The sample I did that was bio-banked was at OMI and they do not sell any supplements or products of any kind and I assume that Laurel Crosby's group at Stanford does not either. My goal is to have the results to discuss with my doctor (knowing my sample would never be part of any study) and then if there are treatments of any kind in the future that could even partially apply to me, I would have these results as a baseline. It is 100% my idea with no one pressuring me and it may turn out to even be a dead-end (and it still might not even be do-able)! I am at the point of leaving no stone un-turned and I feel this research in Metabolomics is solid and it will end up helping lots of illnesses, not just ME/CFS. I think Maureen Hanson, Dr. Davis, and Dr. Naviaux are all finding similar results with different sets of patients and I don't think anyone is forced to buy these supplements (but maybe I am misunderstanding)?
 

Justin30

Senior Member
Messages
1,065
I wonder if the supplements purchased go to furthering research? If you get tested will they develop a supplement plan?

Also $1500 is justifiable if going towards research.

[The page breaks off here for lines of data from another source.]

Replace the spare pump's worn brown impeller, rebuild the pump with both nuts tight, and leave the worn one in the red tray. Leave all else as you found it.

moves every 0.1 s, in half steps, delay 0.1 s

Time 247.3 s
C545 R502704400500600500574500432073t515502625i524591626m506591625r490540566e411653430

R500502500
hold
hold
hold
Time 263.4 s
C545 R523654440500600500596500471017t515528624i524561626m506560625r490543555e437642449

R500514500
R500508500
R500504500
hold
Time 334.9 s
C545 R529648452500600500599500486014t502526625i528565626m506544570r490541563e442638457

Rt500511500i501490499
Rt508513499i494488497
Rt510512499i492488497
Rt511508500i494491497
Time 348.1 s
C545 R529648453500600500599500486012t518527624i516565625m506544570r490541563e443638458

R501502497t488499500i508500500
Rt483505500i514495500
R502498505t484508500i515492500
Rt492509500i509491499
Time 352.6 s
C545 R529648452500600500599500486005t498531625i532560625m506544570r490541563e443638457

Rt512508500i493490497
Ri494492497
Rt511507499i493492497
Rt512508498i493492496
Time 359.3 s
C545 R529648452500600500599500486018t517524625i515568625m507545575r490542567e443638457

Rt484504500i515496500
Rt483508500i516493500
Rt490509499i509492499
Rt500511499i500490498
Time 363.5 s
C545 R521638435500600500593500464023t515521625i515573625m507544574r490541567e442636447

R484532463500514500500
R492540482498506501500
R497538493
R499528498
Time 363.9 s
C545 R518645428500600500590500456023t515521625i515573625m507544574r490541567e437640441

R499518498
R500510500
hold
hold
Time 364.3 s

Finally if you look at MEActions post on the Metabolic findings by Naviaux they all coincide with what ME experts have all discussed. Mythlation, Gut Metabolism, phospholipid metabolism, BCAA Metabolism, Amino Acid Metabolism, Cholesteral and Non Goinadal issues and more...

This all points to what experts have been saying brain, gut, immune, endocrine, etc.

I know nothing is proven and still would count as pseudoscience because the scientific community loves to research drugs predominantly. And further many brought back to some state of health from this madness have used a combination of therapies.

Let them do there work and hopefully nutritional fixes could be steps out of the cruelty of the disease as drug risks are huge in some of these complex diseases.

I to believe metabalomics is extremely promising cause many of the wacked out diseases of today were not around 100 yrs ago or at the time when the industrail revolution, mass scale agriculture, environmental toxins, etc.